Il Passaporto di oggi è come una di quelle edizioni speciali del tuo giornale preferito: arriva impacchettato e puntuale ogni mese, scartocciare il cellophane ti dà sempre una gioia enorme, ma la volta in cui ti recapitano il numero con la copertina cangiante o l’allegato dedicato al tuo film preferito, è festa due volte. L’illustratore che intervistiamo qui si chiama Guido Scarabottolo, è uno splendido cinquantenne e ha segnato la storia dell’illustrazione italiana. L’unico aggetivo che mi viene da associare ai suoi disegni è: innocenti. E nel suo viso ritrovo tantissimo quello di mio padre.
Come vedevi Milano da piccolo e come la vedi ora?
Mi è capitato di fare una mostra esattamente nel luogo dove mio padre ha lavorato per 40 anni. Chissà quante volte è entrato nello stesso piccolo capannone della Breda che il mese scorso ospitava i miei disegni.

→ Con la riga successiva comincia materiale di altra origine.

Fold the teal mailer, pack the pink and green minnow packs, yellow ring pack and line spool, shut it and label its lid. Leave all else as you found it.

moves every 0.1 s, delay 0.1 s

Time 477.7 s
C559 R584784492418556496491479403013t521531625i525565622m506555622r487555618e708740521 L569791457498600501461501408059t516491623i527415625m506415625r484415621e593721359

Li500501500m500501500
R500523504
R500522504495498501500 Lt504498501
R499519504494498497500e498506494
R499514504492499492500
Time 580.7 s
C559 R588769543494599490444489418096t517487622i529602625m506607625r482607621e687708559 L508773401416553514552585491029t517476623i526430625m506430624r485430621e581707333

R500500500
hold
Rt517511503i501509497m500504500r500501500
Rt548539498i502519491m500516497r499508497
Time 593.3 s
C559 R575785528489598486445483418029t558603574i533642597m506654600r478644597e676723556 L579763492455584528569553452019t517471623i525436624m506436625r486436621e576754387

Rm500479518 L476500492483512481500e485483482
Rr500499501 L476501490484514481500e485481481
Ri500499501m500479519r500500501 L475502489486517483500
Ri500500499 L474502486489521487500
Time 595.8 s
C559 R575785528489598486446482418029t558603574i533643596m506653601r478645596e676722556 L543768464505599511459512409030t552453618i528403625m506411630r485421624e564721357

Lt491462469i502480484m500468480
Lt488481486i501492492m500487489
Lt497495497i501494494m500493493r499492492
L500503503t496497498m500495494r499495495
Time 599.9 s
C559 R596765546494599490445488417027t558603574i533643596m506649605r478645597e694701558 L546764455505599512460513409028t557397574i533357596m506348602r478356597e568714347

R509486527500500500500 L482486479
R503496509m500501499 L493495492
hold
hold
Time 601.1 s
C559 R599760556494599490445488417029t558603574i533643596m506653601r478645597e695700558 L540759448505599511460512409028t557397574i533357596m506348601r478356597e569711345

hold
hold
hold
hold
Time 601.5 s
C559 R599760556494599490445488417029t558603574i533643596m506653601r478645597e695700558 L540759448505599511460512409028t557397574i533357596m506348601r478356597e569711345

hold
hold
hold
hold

La Breda era una acciaieria, non c’è più. La Pirelli non c’è più. La Falk non c’è più. Le fabbriche non ci sono più. Al loro posto ci sono quartieri residenziali, uffici, ipermercati, cineplex, qualche giardino e persino musei. Per me i cambiamenti di Milano sono questi.
(Mio padre disegnava meglio di me.)
Quali sono i cambiamenti più forti avvenuti in questi anni nel mondo dell’illustrazione?
L’arrivo del digitale. Per ora non si capisce ancora bene cosa sta cambiando. I programmi di disegno simulano procedimenti fisici legati agli strumenti e ai supporti tradizionali cui siamo ancora abituati. Ma il computer è una cosa diversa da un pennello. Credo, ad esempio, che l’immagine statica perderà moltissimo terreno. Peraltro sono già cambiati i processi di produzione e di fruizione, il mercato è diventato globale.
Il tuo lavoro: talento naturale o anni di sacrifici e studi?
I talenti veri sono pochissimi, forse quelli che emergono a livello mondiale ogni anno si possono contare sulle dita di una mano. Gli altri, me compreso, devono “studiare”, ma non sono mai riuscito a considerarlo un sacrificio.
Raccontaci come è nato il sodalizio con la casa editrice Guanda.
Pare che io sia stato chiamato per merito di uno dei “libri a naso” (disegni d’archivio cuciti da un racconto), piccole autoproduzioni che Giovanna Zoboli e io pubblicavamo a scopo promozionale. Evidentemente le prime prove, poi, erano soddisfacenti…
Ci mandi una fotografia della scrivania su cui stai lavorando in questo momento?
Nel 2005 hai scritto un piccolo saggio sotto forma di lettera aperta sull’Aou Journal. Il titolo era Elogio della Pigrizia e mi ha molto colpito il fatto che io senta la stessa necessità, nonostante abbia una manciata di anni meno di te, di abbandonarmi alla pigrizia creativa per evadere dallo stress lavorativo. Secondo te i ragazzi di oggi sono più o meno logori di quelli della tua epoca?
La storia della pigrizia era un artificio retorico per parlare del fatto che un illustratore non deve pensare solo a disegnare. Da ragazzo lavorare mi costava molta più fatica mentale, in un certo senso mi logorava molto più di ora. A parità di età direi che siamo lì con il logorio. Ai miei tempi, anche se il mercato era più ristretto, c’era certamente meno concorrenza, e questo è un vantaggio, così come un vantaggio era la nostra attitudine a lavorare in gruppo.
L’illustratore disegna e il lettore completa con la sua interpretazione?
Sì, certo. Mi piace molto risolvere un lavoro con poche pennellate (di solito riesco a farlo con i romanzi giapponesi) e questo lascia molto spazio all’interpretazione. Ogni tanto penso che mi piacerebbe arrivare al disegno invisibile.
Qual è la prima cosa che guardi nelle illustrazioni degli altri?
L’intelligenza, la naturalezza e la semplicità.
Nostalgie in corso.
Lasciamo perdere.
Se ti dico Dance Like Shaquille O’Neal, cosa mi disegni?